SEA Arts

A Cruel Mad Perfect Paradise

 

Almost everywhere the encounter between European colonists and Asians has produced strange results. Nowhere is this truer than of Bali which, in the 1920s and 1930s, came to be imagined as Paradise, albeit a distinctly odd one. Before the island's conquest in 1906-8 when the royal families and entourage committed mass suicide, Balinese men and even women had been feared as singularly ferocious warriors. To counter the image of these atrocities, the Dutch re-branded Bali as paradise and the world's jet set and intellectuals descended on Bali from Noel Coward and Charlie Chaplin to the famous anthropologists Gregory Bateson and Margaret Mead.
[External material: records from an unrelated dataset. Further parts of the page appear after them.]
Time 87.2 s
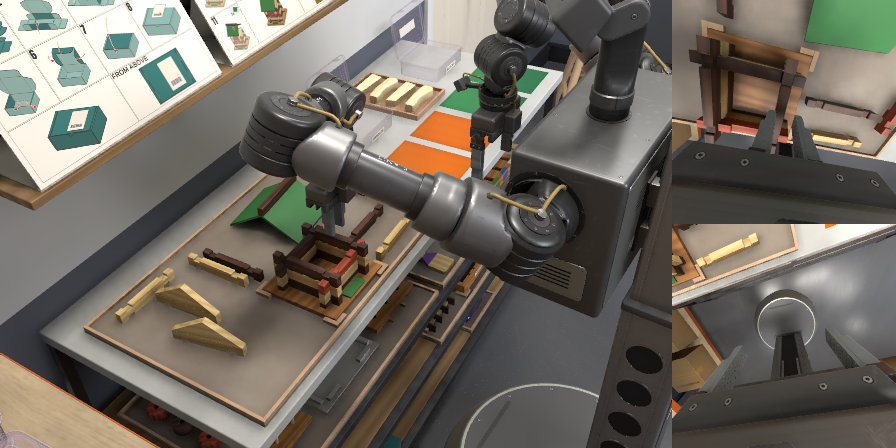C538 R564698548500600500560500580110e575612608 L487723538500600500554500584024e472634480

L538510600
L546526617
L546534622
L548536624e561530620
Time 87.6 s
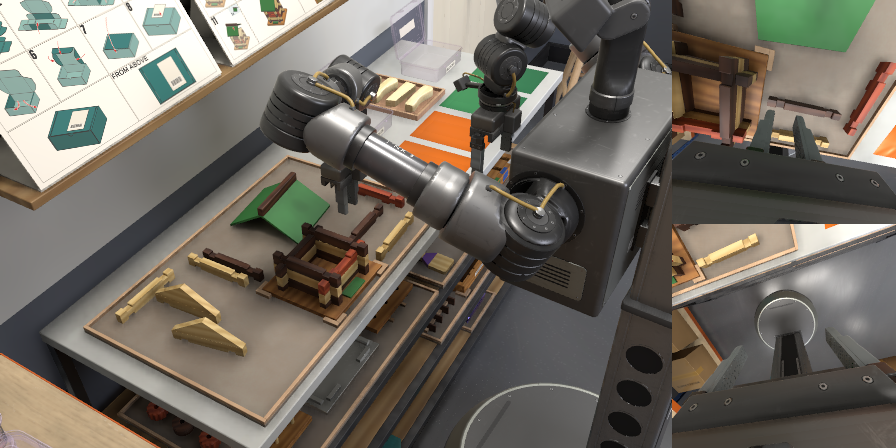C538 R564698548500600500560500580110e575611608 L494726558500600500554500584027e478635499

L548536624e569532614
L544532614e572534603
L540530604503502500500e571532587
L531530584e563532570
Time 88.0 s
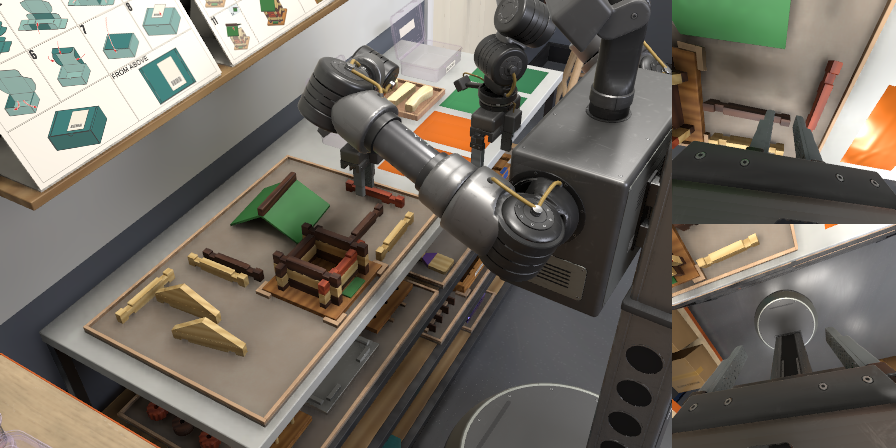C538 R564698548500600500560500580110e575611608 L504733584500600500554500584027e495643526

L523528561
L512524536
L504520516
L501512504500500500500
Exploring Balinese character, they concluded 'Balinese culture is in many ways less like our own than any other which has yet been recorded... the ordinary adjustment of the individual approximates...schizoid'. Meanwhile in Paris Artonin Artaud had seen Balinese perform at the Paris Exhibition in August 1931 and declared this 'pure theatre', 'the theatre of cruelty'. Out of such depictions, the contradictory paradise that became Bali was forged.
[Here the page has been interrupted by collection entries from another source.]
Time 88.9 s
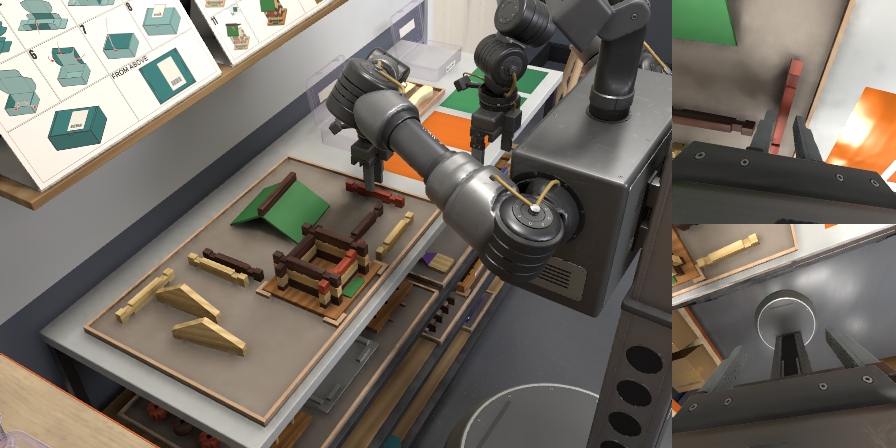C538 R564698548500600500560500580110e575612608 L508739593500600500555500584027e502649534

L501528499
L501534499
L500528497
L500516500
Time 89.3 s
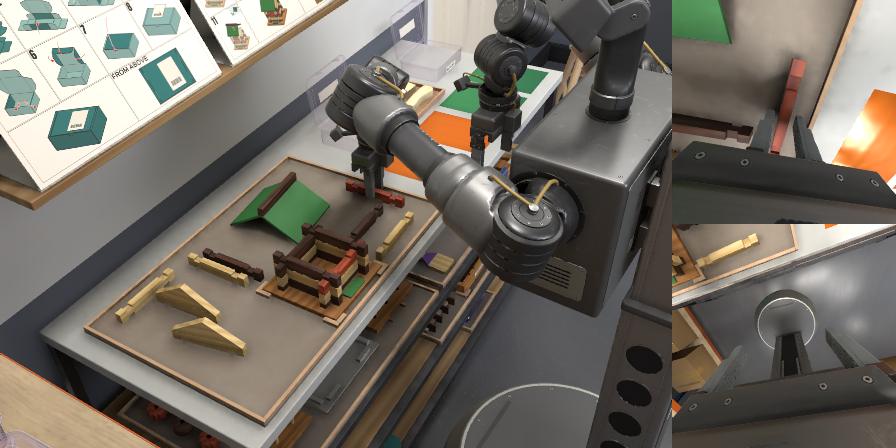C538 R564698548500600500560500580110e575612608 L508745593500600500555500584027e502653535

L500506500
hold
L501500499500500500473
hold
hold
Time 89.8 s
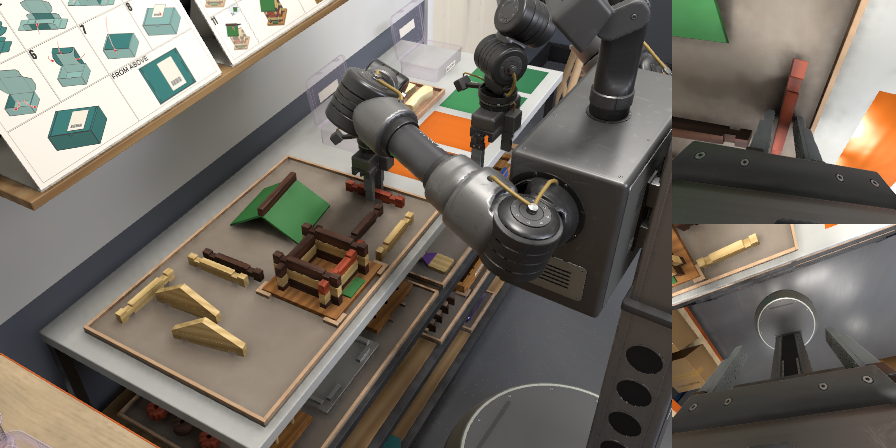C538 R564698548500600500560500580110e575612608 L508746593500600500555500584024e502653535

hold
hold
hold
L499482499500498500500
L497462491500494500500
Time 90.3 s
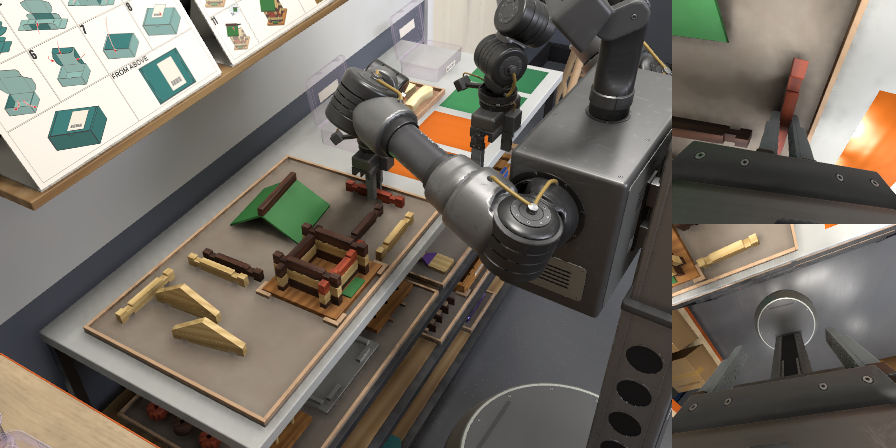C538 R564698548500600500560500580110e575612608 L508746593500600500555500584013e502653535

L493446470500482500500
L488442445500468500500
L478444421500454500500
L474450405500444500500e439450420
Rather than produce yet another Western documentary, in collaboration with Jeremy Millar, Ni Madé Pujawati is exploring through theatre how Balinese understood their curious and unequal encounter with Westerners. Working with leading Balinese actors using Balinese masks, Topèng, and film footage of Artaud, Bateson, Mead and others, Ni Madé Pujawati will use the medium that Balinese use to express themselves - theatre - to provide a quite different understanding of the complex relationship between Balinese and foreigners.

Rehearsals, performance and their filming is scheduled for December 2009 to January 2010 with choreographies, exhibitions and film showings to follow in 2010.